Bartali - Paolo Conte

C’è una ciclofficina nella Città di Mare dove rottamano bici usate.

Ci ho pensato a lungo e oggi mi sono decisa a portare la mia ammiraglia.

Una bici rosa che gli amici di lunga data vedono ormai come parte di me.

Una bici rosa che i miei genitori mi regalarono 25 anni fa.

Non ho mai avuto il coraggio di separarmi da lei, ma sono stati sufficienti un paio di anni nel cortile infernale del mio palazzo, per ridurla a brandelli.

E così oggi ho fatto il grande passo e l’ho portata in questo posto dove, seguendo il nobile principio della sostenibilità, ritirano biciclette usate e/o abbandonate, scambiandole con quelle da loro revisionate.

Non è stato facile. Perchè La Rolando è stata la mia prima bicicletta ‘da grandi’.

E’ l’immagine di me che fatico a tenere l’equilibrio, con mio padre accanto pronto ad afferrarmi se cado.

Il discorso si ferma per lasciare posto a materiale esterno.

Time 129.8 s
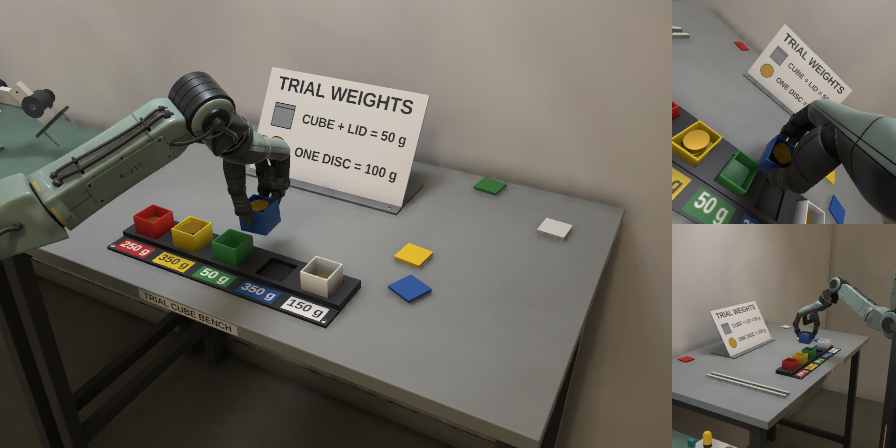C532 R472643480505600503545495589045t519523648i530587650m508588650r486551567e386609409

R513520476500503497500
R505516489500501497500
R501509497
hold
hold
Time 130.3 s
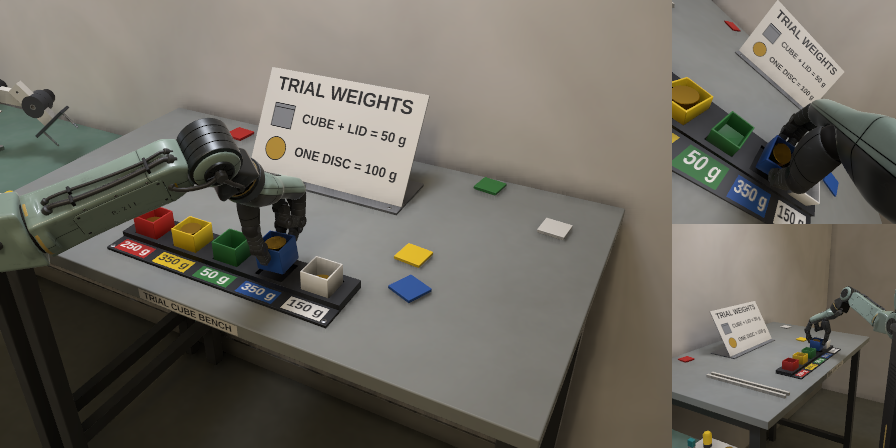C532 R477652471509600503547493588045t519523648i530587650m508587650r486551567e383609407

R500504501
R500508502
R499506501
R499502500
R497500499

Sono io che pedalo spedita nei giardini della Città di Nebbia.

E’ il giro intorno alla ditta dove lavorava mio papà, mentre aspettavo che uscisse.

E’ mia mamma che mi dà i soldi per il gelato, raccomandandomi di fare attenzione in mezzo al traffico.

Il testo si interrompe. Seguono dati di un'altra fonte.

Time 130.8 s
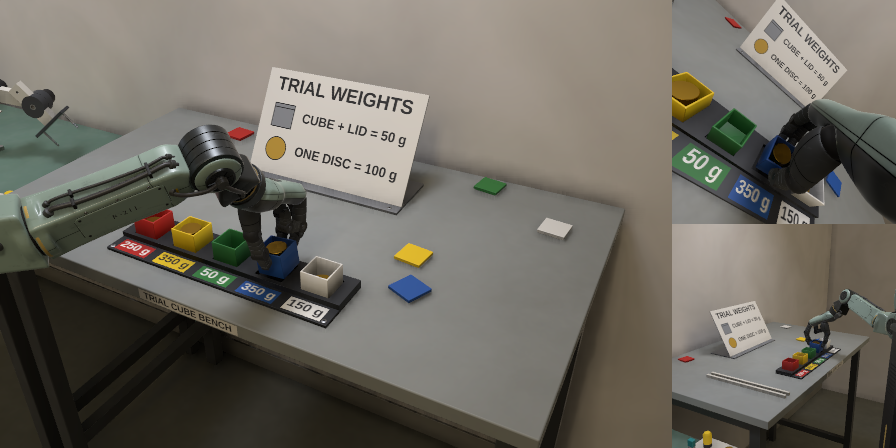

E’ l’estate nel Paesino, dove a turno gli amici si facevano un giro in tondo nella piazza, nei pomeriggi caldi in cui si cazzeggiava sulle panchine, tra un gavettone e l’altro.

E’ il fidanzatino dell’adolescenza, che mi bloccava la bicicletta per non farmi andare via.

E’ quel “è arrivata Marla, perchè c’è la sua bici rosa appoggiata al muro”.

E’ la pace della pedalata verso la biblioteca, quando scrivevo la tesi.

E’ mio fratello che mi studia in sella a quel cimelio e mi chiede: “Ma giri ancora con quel cancello?”.

E’ mia cugina che si preoccupa:
“Ma ora che devi lasciarla in cortile, non hai paura che te la rubino?”
e sono io che la tranquillizzo:
“Non credo. Bisogna essere proprio cattivi per rubare una bici rosa”.

E’ la corsa in stazione la mattina, per andare a prendere il treno, quando all’alba mi godevo il lungomare, il silenzio e i primi colori della riviera in primavera.

Ed è con questi pensieri nella testa che la accompagno verso la ciclofficina.
A mano, perchè ormai le ruote sono a terra.
E intanto mi faccio forza pensando che, in quel posto, La Rolando resusciterà.
E magari regalerà altri 25 anni di ricordi a qualcuno che, spero, se la meriterà.

Quando giungo a destinazione, vedo che la ciclofficina è chiusa.
Evidentemente gli orari trovati su internet sono sbagliati.
La tentazione di riportare La Rolando a casa è forte. 
Ma a volte, nella vita, bisogna imparare a separare i ricordi dagli oggetti, custodendo soltanto i primi.
E così la guardo ancora un po’, la lascio appoggiata al muro e me ne vado.
Chissà.
Magari qualcuno penserà che di lì è passata Marla.